There are many times during the school year when I think to myself, “I am so busy that I could spend the entire day with my nose to the grindstone!” What I mean by this is there are days where it feels like I spend the entire day answering e-mails, answering questions from co-workers, making phone calls, oh yeah…and teaching. I easily fall into a robotic, efficient mode where I do a great job at completing my list of managerial tasks, drawing satisfaction from neatly drawing a line through items accomplished off of my “To Do” list. I am going venture out on a limb and say that becoming a “manager of tasks” is the most detrimental thing a teacher, a principal, an administrator, or anyone associated with education can do. It will consume you and make you lose track of something much larger than your day-to-day tasks because it draws you away from seeing the big picture. Once we lose track of the big picture, our mission, our priorities, whatever you’d like to call it, we have literally lost everything because you can work and work and work and work some more, but without the vision, you will remain lost in work. This is something that has become rather clear to me as I’ve had time to unwind and reflect over summer break thus far.
This realization fully sunk in last week when I was in Burnsville, MN providing professional development on implementing Reading Workshop at the elementary grades. (I also provide independent educational literacy consulting for other school districts.) As I watched my co-worker and fellow literacy coach, Jess, educate teachers about the routines that needed to be built in their classrooms in order to implement managed independent learning and guided reading with children as young as kindergarten, first, and second grade, I realized that I have been operating with blinders on. I have been so stuck in my middle school world that I had forgotten what it takes at the elementary level for our students to become the readers and writers and the people that they are. I had always thought that I understood how students build their knowledge year by year, but my new understanding encompasses the idea of the effect a K-12 VISION can have in a school district. If we truly want our children to learn and grow as readers and writers, doesn’t it make sense that the vision begins in kindergarten and builds year after year until students graduate from our school system? Whatever that vision may be, it should be consistent year after year, allowing for students to build and connect to prior knowledge. Teachers need to clearly understand that vision and have the tools and resources necessary in order to bring that vision to fruition in their classroom with their group of students. If I, as a middle school literacy coach, focus only on middle school students without understanding where they have come from before middle school and where they are going after, I have lost sight of the complete picture.
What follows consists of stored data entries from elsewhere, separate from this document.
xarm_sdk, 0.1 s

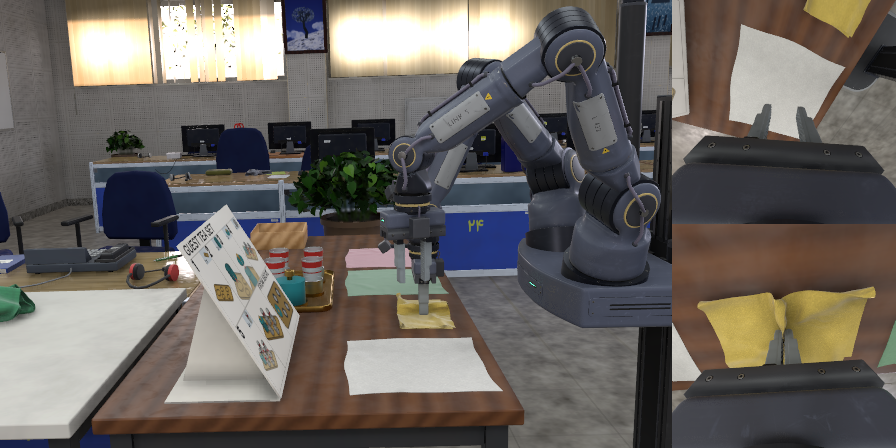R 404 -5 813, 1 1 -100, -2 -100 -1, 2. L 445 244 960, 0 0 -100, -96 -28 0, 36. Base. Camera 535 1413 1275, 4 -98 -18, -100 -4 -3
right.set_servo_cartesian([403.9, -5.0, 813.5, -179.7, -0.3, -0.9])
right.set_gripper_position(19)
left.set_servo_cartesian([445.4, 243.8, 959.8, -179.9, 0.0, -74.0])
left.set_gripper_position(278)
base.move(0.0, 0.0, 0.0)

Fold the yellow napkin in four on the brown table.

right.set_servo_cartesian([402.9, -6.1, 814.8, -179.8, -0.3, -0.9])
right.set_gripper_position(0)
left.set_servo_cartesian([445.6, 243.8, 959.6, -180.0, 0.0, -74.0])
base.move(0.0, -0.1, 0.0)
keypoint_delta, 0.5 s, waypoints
Learning about the elementary literacy teaching framework was eye-opening to me and really made me appreciate the building blocks that serve as the foundation in the students we receive at the middle school level. Jess and I had an awesome time with the elementary teachers at Sky Oaks Elementary School covering the implementation of a Reading Workshop/Balanced Literacy teaching framework at the universal teaching level and the use of LLI as a Tier Two intervention. Check out our anchor charts below that were developed throughout the week with the amazing staff at Sky Oaks. We wish them the very best in the implementation of Reading Workshop and Guided Reading next school year and had a blast being part of their journey!
Below are anchor charts made by the teachers in our professional development after reading about how to set up Reading Workshop.
The next set of anchor charts are the anchor charts made after discussing and reading about the different elements of a guided reading lesson.
This anchor chart was created during the LLI training we provided.
Finally, a huge part of our training was about just giving little things a try, and to take things day by day and do the best you can. This became a motto for us throughout the course of the week.
Summer is a great time to take a step back and to reflect on what is the big picture and to ask yourself if what you’re doing is helping to accomplish that big picture. Keep moving forward, but make sure to make time for reflection to check in with how you are doing with meeting the vision you and your district are working for. If you do veer off the road, what can you do to get back on?